Bart Ehrman, professor de estudos religiosos na Universidade da Carolina do Norte no livro Triunfo do Cristianismo, mostra como Paulo é o verdadeiro criador da religião que conhecemos hoje. James Tabor, no livro Paulo e Jesus, publicado em 2012, defende a tese explicitamente. Paulo criou uma religião nova, distinta da fé original de Jesus.

James Dunn, teólogo britânico premiado no seu livro A Teologia de Paulo, reconhece que existem tensões profundas, irreconciliáveis em alguns pontos, entre Jesus e Paulo. Geza Vermez, professor de estudos judaicos em Oxford, considerado o maior especialista vivo em Jesus histórico, escreveu no livro Jesus Judaico, que o cristianismo paulino é uma religião sobre Jesus, não a religião de Jesus. Então a pergunta original, Paulo inventou o cristianismo? A resposta acadêmica é precisa.

Paulo não inventou Jesus, mas inventou o cristianismo. Inventou a religião que conhecemos hoje, tirou a mensagem judaica apocalíptica de Jesus, traduziu-a em categorias gregas, removeu a Torá, adicionou a teologia da substituição expiatória, abriu aos gentios sem restrições, e construiu uma estrutura institucional que sobreviveu dois mil anos. Foi um gênio teológico, mas Jesus, o judeu da galiléia, provavelmente não reconheceria a religião que existe hoje em nome dele.

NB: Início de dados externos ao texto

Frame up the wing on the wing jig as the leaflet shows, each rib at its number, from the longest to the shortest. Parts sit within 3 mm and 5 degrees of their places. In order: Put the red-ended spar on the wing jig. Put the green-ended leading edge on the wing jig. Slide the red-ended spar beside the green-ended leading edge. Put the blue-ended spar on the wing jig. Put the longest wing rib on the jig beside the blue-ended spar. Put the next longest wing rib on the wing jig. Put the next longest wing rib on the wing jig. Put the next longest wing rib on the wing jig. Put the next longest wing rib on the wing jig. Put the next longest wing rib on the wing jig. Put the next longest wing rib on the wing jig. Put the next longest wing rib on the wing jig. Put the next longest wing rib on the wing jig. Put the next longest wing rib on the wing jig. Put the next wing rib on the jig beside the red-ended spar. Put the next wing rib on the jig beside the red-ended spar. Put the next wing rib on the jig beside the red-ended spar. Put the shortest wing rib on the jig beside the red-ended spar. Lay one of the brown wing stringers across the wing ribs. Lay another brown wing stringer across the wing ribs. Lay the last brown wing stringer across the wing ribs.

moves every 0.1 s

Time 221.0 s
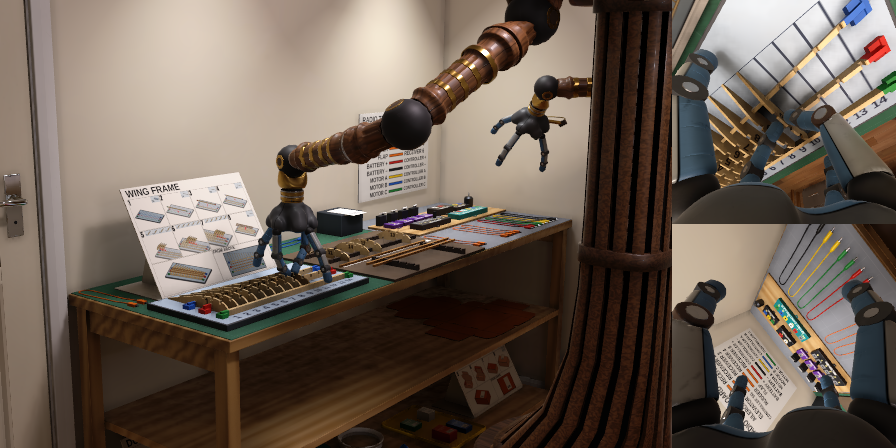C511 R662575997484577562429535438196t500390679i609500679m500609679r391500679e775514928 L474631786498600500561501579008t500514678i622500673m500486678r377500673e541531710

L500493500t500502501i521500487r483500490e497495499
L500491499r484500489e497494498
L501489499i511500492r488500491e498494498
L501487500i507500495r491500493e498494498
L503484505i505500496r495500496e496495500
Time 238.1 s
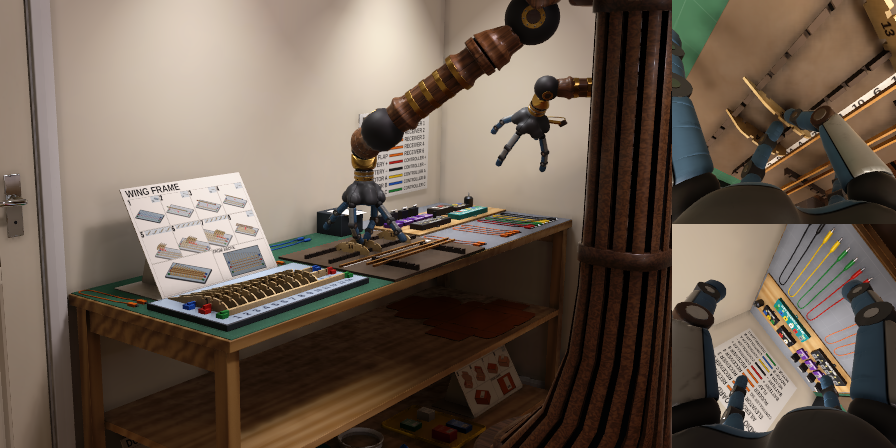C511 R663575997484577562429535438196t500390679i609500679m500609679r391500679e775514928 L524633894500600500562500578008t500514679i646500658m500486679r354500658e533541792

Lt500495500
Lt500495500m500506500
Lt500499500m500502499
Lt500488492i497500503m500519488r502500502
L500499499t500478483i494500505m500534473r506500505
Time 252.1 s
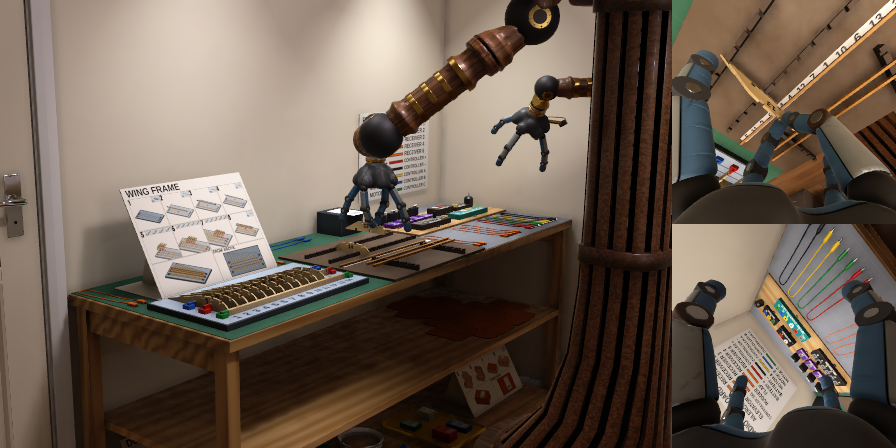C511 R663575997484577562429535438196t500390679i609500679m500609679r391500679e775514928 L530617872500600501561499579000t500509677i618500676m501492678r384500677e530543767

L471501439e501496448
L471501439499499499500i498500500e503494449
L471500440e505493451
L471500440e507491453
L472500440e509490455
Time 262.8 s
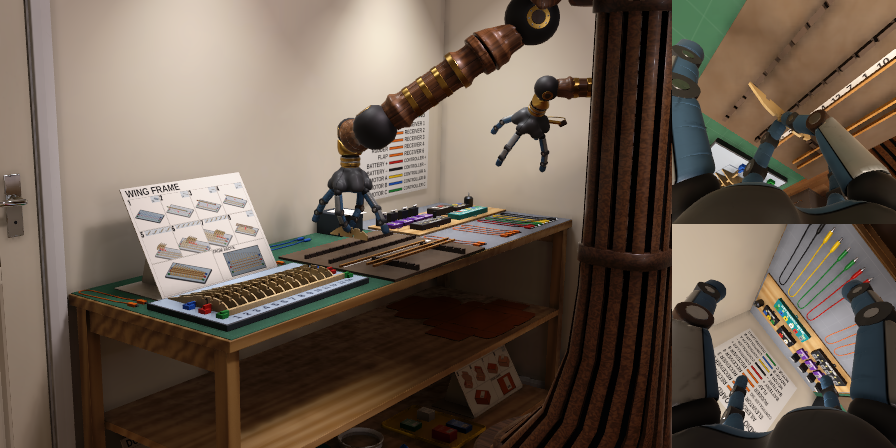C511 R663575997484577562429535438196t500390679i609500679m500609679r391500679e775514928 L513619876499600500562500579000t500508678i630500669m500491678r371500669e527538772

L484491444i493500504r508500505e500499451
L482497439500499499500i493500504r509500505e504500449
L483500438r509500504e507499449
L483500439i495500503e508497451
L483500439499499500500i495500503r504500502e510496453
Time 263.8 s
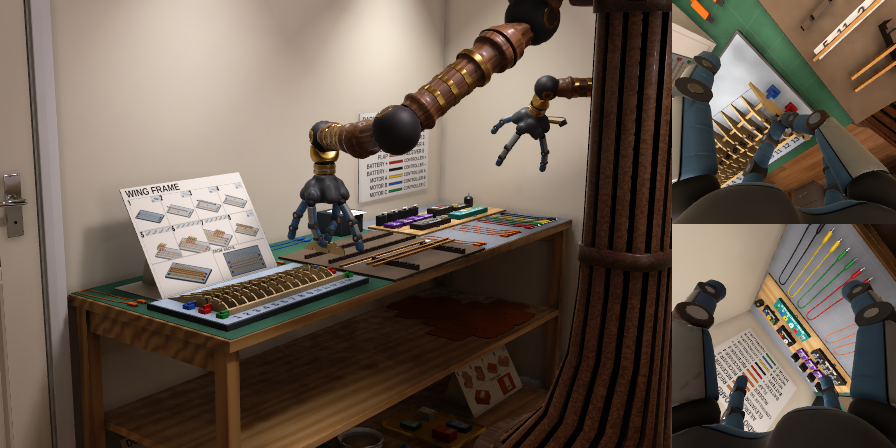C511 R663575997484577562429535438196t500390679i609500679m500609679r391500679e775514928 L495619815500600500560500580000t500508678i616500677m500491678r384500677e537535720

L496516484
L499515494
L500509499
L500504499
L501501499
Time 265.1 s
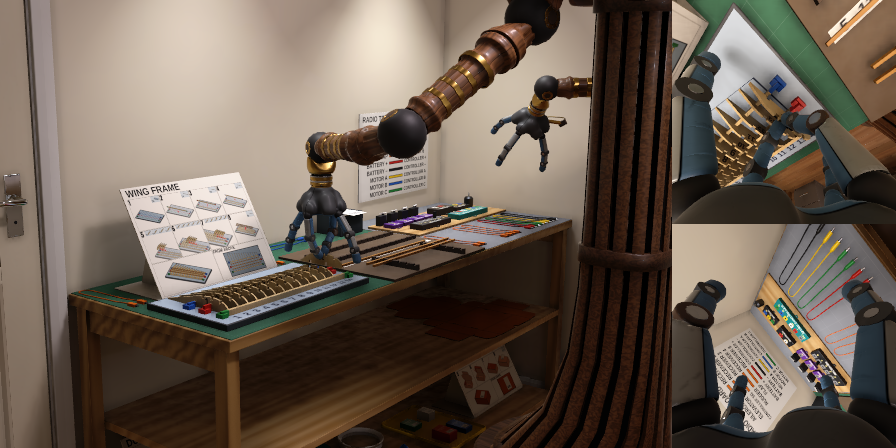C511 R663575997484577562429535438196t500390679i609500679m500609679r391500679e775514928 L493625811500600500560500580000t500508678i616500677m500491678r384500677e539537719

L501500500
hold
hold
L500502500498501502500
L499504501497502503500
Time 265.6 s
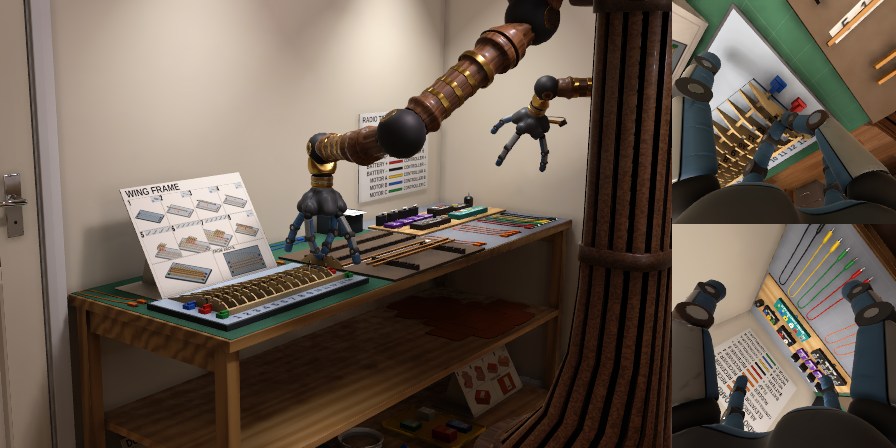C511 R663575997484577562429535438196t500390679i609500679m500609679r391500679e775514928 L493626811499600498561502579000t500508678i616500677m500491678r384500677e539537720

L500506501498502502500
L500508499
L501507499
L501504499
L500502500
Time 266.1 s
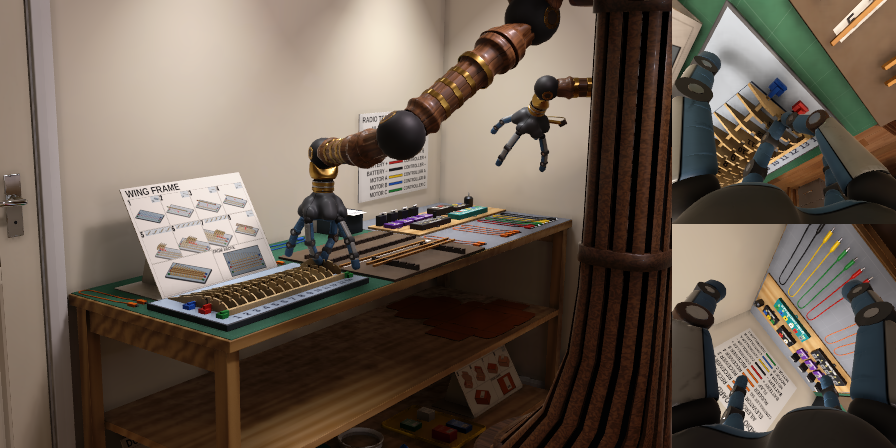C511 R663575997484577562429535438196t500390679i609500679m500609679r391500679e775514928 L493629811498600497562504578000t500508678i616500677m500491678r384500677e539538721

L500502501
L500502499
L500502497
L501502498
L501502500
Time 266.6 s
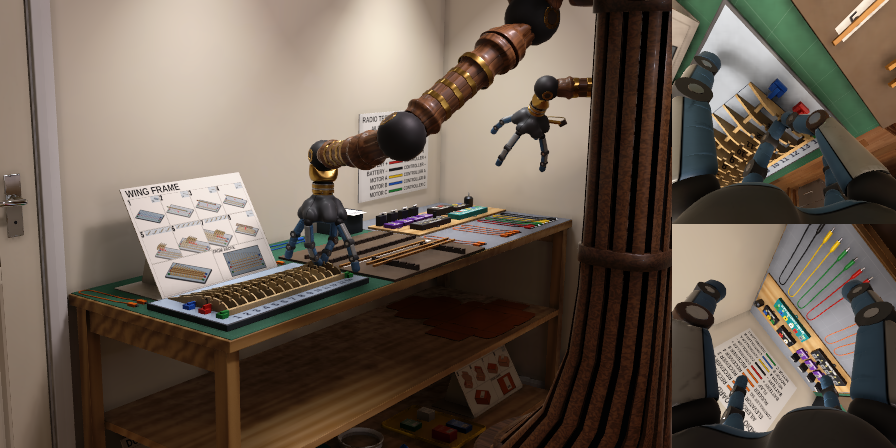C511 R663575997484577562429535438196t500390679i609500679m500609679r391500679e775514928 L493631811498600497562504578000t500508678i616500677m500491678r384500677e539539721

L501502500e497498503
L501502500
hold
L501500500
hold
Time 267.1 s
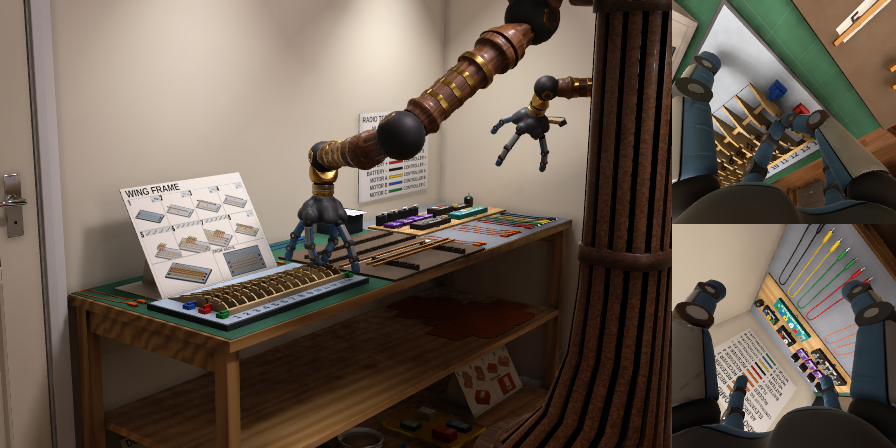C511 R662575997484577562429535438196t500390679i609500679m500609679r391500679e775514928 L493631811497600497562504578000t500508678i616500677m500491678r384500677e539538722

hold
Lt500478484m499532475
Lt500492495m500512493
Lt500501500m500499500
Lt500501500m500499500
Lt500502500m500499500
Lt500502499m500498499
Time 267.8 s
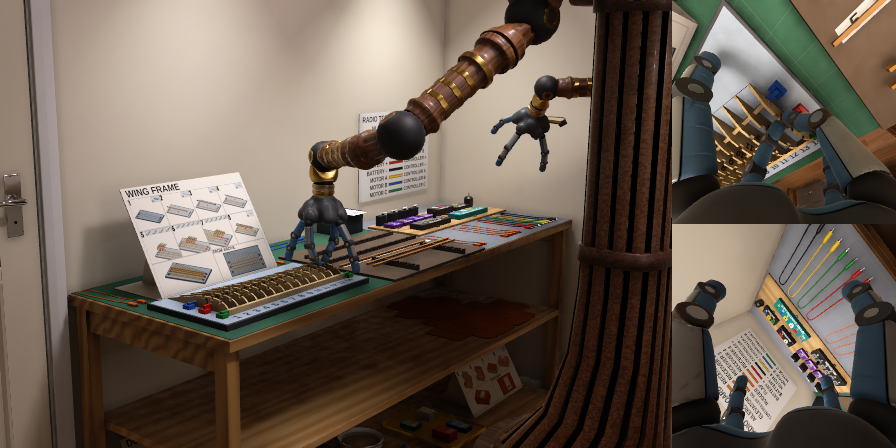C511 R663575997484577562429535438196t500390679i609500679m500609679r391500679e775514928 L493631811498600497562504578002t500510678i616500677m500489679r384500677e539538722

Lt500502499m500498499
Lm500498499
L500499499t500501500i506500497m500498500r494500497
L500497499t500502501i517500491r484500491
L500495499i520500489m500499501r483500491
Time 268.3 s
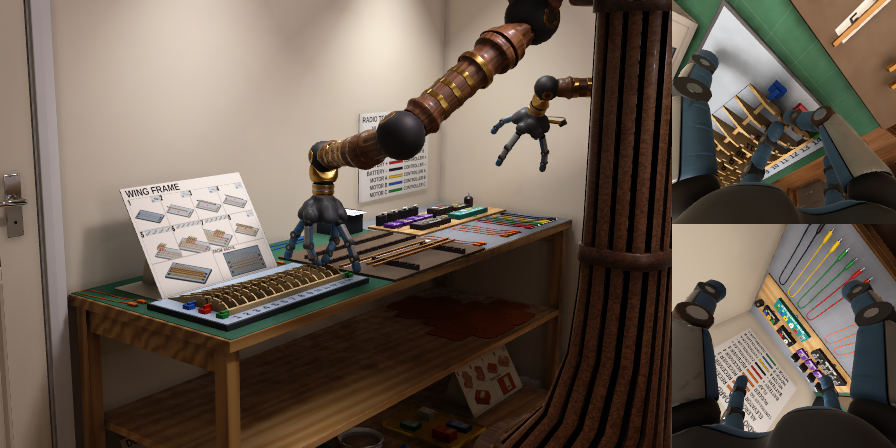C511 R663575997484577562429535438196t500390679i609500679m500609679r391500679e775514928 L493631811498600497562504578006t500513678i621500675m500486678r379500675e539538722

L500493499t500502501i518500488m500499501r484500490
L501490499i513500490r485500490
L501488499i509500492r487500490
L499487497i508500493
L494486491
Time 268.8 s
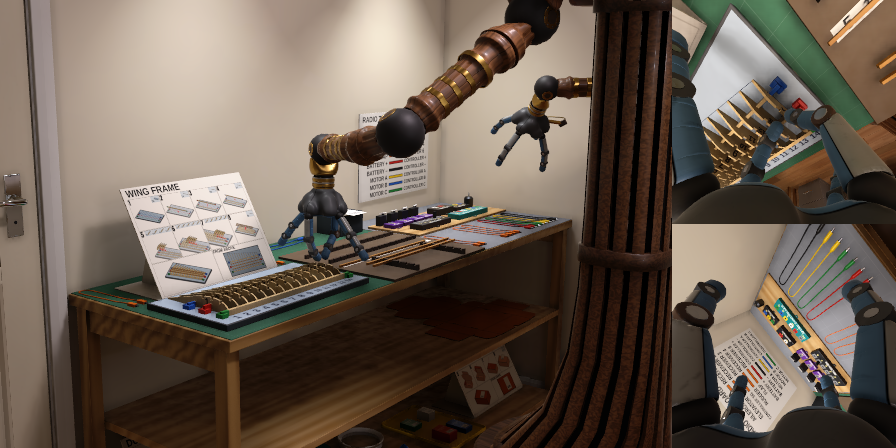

O cristianismo original, o cristianismo de Tiago, Pedro e dos irmãos de Jesus, era uma seita judaica messiânica que esperava o regresso iminente do Messias. Não tinha trindade, não tinha encarnação, não tinha pecado original, tinha um Jesus humano, profeta, mestre e mártir. Esse cristianismo morreu com a queda do templo em 70 depois de Cristo.

O que sobreviveu foi a versão de Paulo, simplificada, universalizada, perfeitamente adaptada ao mundo greco-romano. Tu agora podes escolher o que fazer com este conhecimento. Podes continuar a praticar o cristianismo paulino e perceber que estás a fazer uma escolha consciente.

Podes investigar as comunidades judaico-cristãs originais e tentar perceber o que Jesus realmente ensinava. Podes ler a carta de Tiago com olhos novos. Podes estudar o Evangelho de Tomé, descoberto em Nag Hammadi, que muitos acadêmicos consideram preservar palavras autênticas do Jesus histórico.